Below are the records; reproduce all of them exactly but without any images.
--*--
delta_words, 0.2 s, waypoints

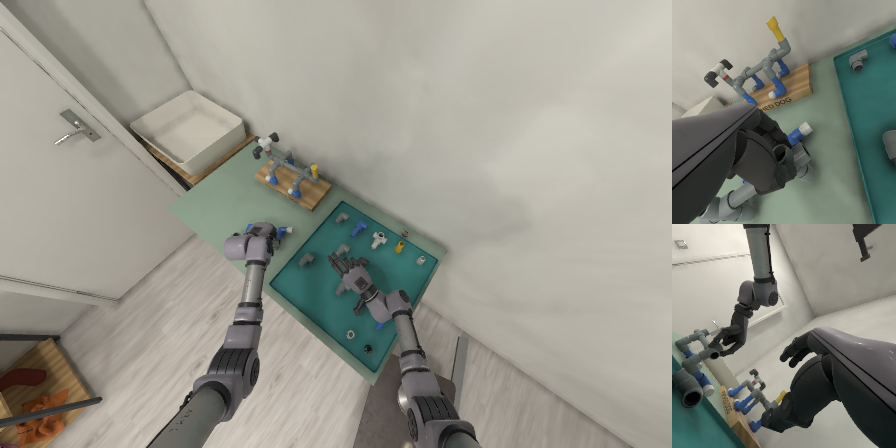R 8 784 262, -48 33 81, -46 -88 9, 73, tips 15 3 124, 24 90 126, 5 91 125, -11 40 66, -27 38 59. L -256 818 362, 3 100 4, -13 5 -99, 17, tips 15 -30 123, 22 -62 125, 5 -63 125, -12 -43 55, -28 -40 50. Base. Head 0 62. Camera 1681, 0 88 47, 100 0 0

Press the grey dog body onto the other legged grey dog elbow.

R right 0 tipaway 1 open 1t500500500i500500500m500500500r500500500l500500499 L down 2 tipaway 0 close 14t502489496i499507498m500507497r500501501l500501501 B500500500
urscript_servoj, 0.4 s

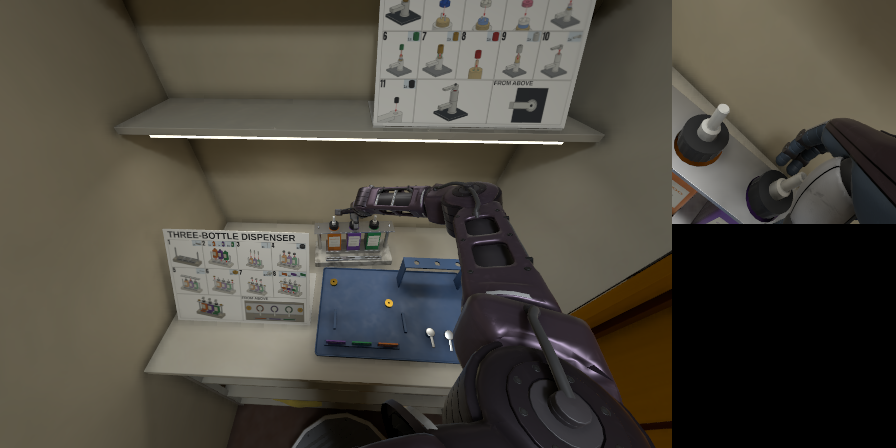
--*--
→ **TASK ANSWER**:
delta_words, 0.2 s, waypoints

R 8 784 262, -48 33 81, -46 -88 9, 73, tips 15 3 124, 24 90 126, 5 91 125, -11 40 66, -27 38 59. L -256 818 362, 3 100 4, -13 5 -99, 17, tips 15 -30 123, 22 -62 125, 5 -63 125, -12 -43 55, -28 -40 50. Base. Head 0 62. Camera 1681, 0 88 47, 100 0 0

Press the grey dog body onto the other legged grey dog elbow.

R right 0 tipaway 1 open 1t500500500i500500500m500500500r500500500l500500499 L down 2 tipaway 0 close 14t502489496i499507498m500507497r500501501l500501501 B500500500
urscript_servoj, 0.4 s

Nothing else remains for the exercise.